The record is not clear whether the Appellant requested GPO to retest the paper to be used on the
production run. 6  Nonetheless, the record shows that on May 4, 1989, GPO's Quality Control and
Technical Department tested additional samples of paper stock, and the results showed that the
paper was well within the specification standard for cleanliness (dirt count) (Test Report No.
245301, dated May 5, 1989, R4 File, Tab G). 7  Accordingly, GPO Printing Specialist, Ron Cully,
telephoned the Appellant's office at approximately 1 p.m. on Friday, May 5,
1989, and informed the Contractor that the paper retest proved the paper was acceptable and to
proceed on the basis (R4 File, Tabs I, K, and M).  The following Monday, May 8, 1989, the
Contractor made new plates and continued press production of the Census Form packages.  On May 8,
1989, the Appellant wrote to Mr.

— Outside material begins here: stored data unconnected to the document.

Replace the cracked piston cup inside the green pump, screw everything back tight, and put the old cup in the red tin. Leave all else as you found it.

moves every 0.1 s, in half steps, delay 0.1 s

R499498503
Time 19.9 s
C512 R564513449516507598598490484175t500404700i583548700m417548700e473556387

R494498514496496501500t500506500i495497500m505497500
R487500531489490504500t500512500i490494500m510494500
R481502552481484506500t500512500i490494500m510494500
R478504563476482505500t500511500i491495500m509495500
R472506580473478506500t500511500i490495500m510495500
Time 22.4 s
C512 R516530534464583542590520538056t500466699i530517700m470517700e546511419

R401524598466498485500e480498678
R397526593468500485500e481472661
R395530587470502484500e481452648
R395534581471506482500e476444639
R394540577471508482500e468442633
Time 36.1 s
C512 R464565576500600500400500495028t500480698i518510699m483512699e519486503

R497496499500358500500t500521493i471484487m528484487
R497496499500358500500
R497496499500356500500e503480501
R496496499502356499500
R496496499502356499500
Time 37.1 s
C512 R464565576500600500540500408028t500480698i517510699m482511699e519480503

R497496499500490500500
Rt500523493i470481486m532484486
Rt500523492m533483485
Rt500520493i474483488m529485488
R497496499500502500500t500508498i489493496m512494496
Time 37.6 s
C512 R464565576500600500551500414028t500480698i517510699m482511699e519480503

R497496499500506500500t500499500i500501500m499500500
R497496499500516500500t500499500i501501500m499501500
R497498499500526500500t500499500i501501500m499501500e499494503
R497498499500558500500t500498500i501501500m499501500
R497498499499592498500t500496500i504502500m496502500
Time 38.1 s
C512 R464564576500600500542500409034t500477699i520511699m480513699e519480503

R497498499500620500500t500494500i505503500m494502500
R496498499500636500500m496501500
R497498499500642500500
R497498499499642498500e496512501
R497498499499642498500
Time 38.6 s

Cully requesting a Contract Modification in the amount of
$23,508.60 to cover the time the press was idle while GPO retested the paper stock, as well as the
cost of a new set of plates and makeready time to restart the production process. 8

On July 26, 1989, and October 13, 1989, respectively, the Contractor renewed its request for a
Contract Modification (R4 File, Tabs K and M).  However, by letter, dated October 25, 1989, the
Contracting Officer denied the Appellant's claim to additional compensation (R4 File, Tab N).  The
Contracting Officer gave two reasons for his decision:  (1) the Appellant failed to present any
evidence that the Government caused the delay, without which there is no basis for Government
liability; and (2) the decision to shut down the press was a unilateral one made solely by the
Appellant.  This appeal to the Board followed.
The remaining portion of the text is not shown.